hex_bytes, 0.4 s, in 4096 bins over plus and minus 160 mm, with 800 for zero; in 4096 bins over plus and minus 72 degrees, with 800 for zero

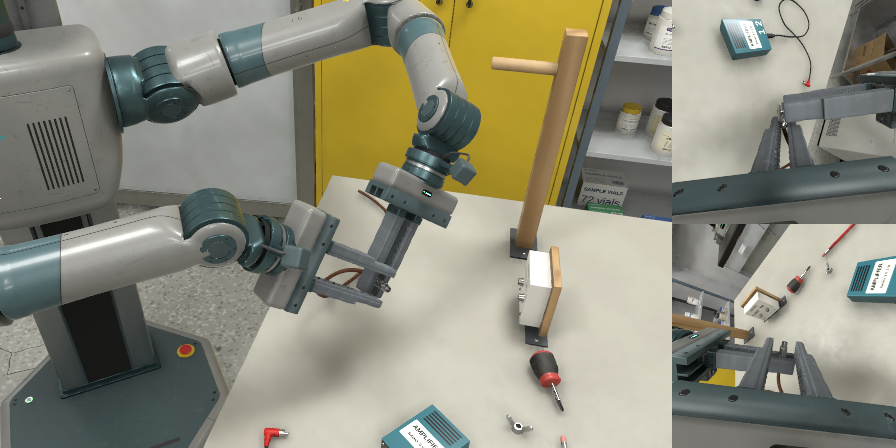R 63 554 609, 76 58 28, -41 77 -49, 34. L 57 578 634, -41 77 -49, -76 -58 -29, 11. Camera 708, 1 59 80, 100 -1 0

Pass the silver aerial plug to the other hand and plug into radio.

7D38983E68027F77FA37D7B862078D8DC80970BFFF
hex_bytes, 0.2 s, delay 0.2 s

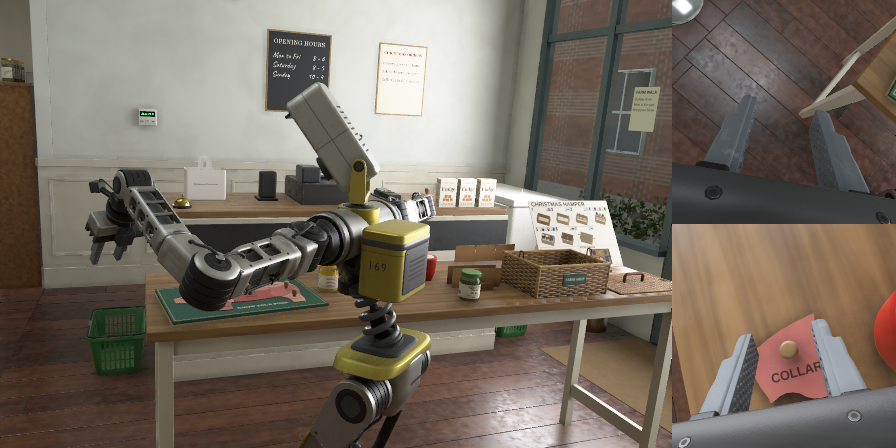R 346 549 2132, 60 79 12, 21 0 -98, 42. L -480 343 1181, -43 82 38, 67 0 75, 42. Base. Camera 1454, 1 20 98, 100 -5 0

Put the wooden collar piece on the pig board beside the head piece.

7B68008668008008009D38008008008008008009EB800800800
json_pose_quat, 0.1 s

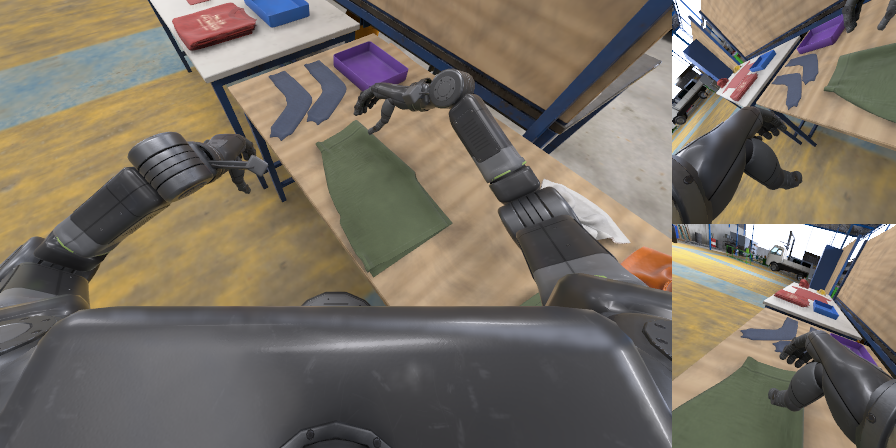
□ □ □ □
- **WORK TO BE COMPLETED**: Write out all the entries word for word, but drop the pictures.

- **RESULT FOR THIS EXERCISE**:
hex_bytes, 0.4 s, in 4096 bins over plus and minus 160 mm, with 800 for zero; in 4096 bins over plus and minus 72 degrees, with 800 for zero

R 63 554 609, 76 58 28, -41 77 -49, 34. L 57 578 634, -41 77 -49, -76 -58 -29, 11. Camera 708, 1 59 80, 100 -1 0

Pass the silver aerial plug to the other hand and plug into radio.

7D38983E68027F77FA37D7B862078D8DC80970BFFF
hex_bytes, 0.2 s, delay 0.2 s

R 346 549 2132, 60 79 12, 21 0 -98, 42. L -480 343 1181, -43 82 38, 67 0 75, 42. Base. Camera 1454, 1 20 98, 100 -5 0

Put the wooden collar piece on the pig board beside the head piece.

7B68008668008008009D38008008008008008009EB800800800
json_pose_quat, 0.1 s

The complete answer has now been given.